This would be a good point to run findentities.pl again to see what (if anything) you have left, and to re-validate using jhove or utf8chars to ensure that you have done no harm.

Test Driving the Tools

In the directory /l1/workshop-samples/sooty, you will find four sample files that we'll examine for character encoding and then convert to UTF-8. Copy these to your own directory -- they are completely expendable and won't serve a purpose in tomorrow's Text Class implementation. They are merely illustrative of all the possibilities you might encounter and how you may want to handle them.

First, we'll look at which character or numeric entities, if any, are used in these documents.

foreach file (findaid*)
echo $file 
$DLXSROOT/bin/t/text/findEntities.pl $file 
end

foreach file (text*)
echo $file 
$DLXSROOT/bin/t/text/findEntities.pl $file 
end

Since most of you are set up for bash, here are the same commands in that shell:

for file in findaid*
do
echo $file 
$DLXSROOT/bin/t/text/findEntities.pl $file
done

for file in text*
do
echo $file 
$DLXSROOT/bin/t/text/findEntities.pl $file
done

We have some CERs and NCRs to deal with, aside from the five XML-approved entities (&, >, <, ', and "). So, we know we'll be needing both isocer2utf and ncr2utf. Next, we'll see what characters we have (Latin 1? UTF-8? something else?). We'll run through all three tools, just for the sake of completeness, in the order of speediness and terseness.

foreach file (findaid*)
echo $file 
xpatutf8check $file 
end

foreach file (text*)
echo $file 
xpatutf8check  $file 
end

Since most of you are set up for bash, here are the same commands in that shell:

for file in findaid*
do
echo $file 
xpatutf8check  $file
done

for file in text*
do
echo $file 
xpatutf8check  $file
done

We now know that both the text files are either UTF-8 or plain ASCII (because of the output of these two tests), but there's a problem with one of the finding aids. jhove will tell us a bit more about our materials. You'll note we don't need to echo the filename as that's part of the jhove report. You'll also notice jhove is not so fast.

foreach file (findaid*)
jhove -c /l/local/jhove/conf/jhove.conf -m utf8-hul  $file 
end

foreach file (text*)
jhove -c /l/local/jhove/conf/jhove.conf -m utf8-hul  $file 
end

Since most of you are set up for bash, here are the same commands in that shell:

for file in findaid*
do
jhove -c /l/local/jhove/conf/jhove.conf -m utf8-hul  $file
done

for file in text*
do
jhove -c /l/local/jhove/conf/jhove.conf -m utf8-hul  $file
done

So, the second file in each set is plain ASCII (the Basic Latin block) with entities, the first finding aid is not UTF-8, and the first text file is. Let's look a bit more at the two non-ASCII files with the slowest and most verbose tool of them all. We're not doing a foreach this time, but we wouldn't need to echo the filename either, as it is again part of what the tool reports.

utf8chars findaid1.xml

utf8chars text1.xml

We can see the exact problem with findaid1.xml -- there's an 8-bit Latin 1 e acute before Boekeloo on line 37. We also can see all the UTF-8 characters in text1.xml -- this is the sort of information that is useful when time comes to map characters and encodings in the xpatu data dictionary.

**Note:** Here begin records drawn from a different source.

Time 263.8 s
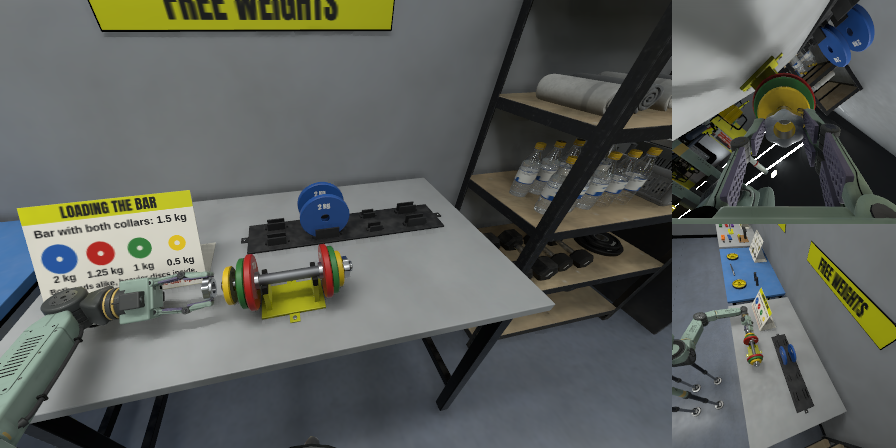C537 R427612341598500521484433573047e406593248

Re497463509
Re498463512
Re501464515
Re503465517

Now that we know which items need what character treatments, we'll convert them. text1.xml is completely fine, so we'll leave it as is. findaid1.xml has the one Latin 1 character, so we'll use iconv to convert it to UTF-8. It had no entities of any kind, so we'll be done with it after this step.

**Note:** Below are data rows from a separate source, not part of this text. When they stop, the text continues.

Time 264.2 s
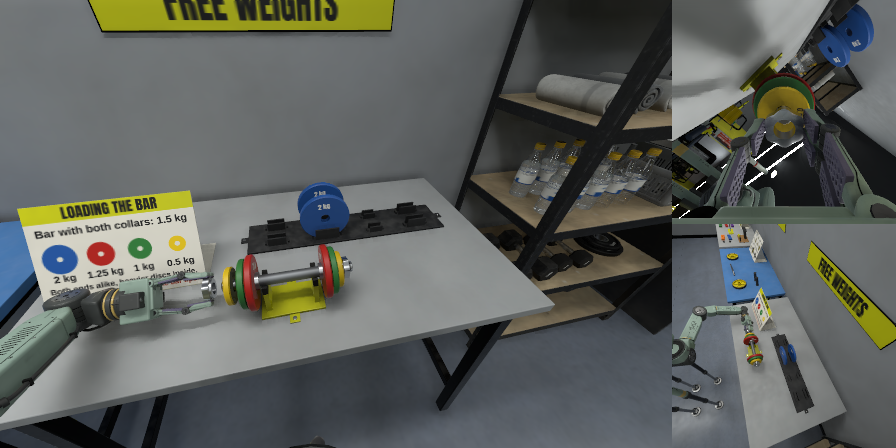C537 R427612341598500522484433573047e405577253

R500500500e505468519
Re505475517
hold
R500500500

iconv -f iso88591 -t utf8 findaid1.xml > findaid1.xml.utf

Next, findaid2.xml had numeric character references. It is fine and can be indexed as-is, but users would need to search for the hexadecimal string in the midst of words ( é for é, for example). So, we'll use ncr2utf to convert the entities into the characters. WARNING! & is the ampersand (as is &) -- if you convert these to the character, you will run into validation problems down the road, as bare ampersands are not permitted in XML. Don't get carried away!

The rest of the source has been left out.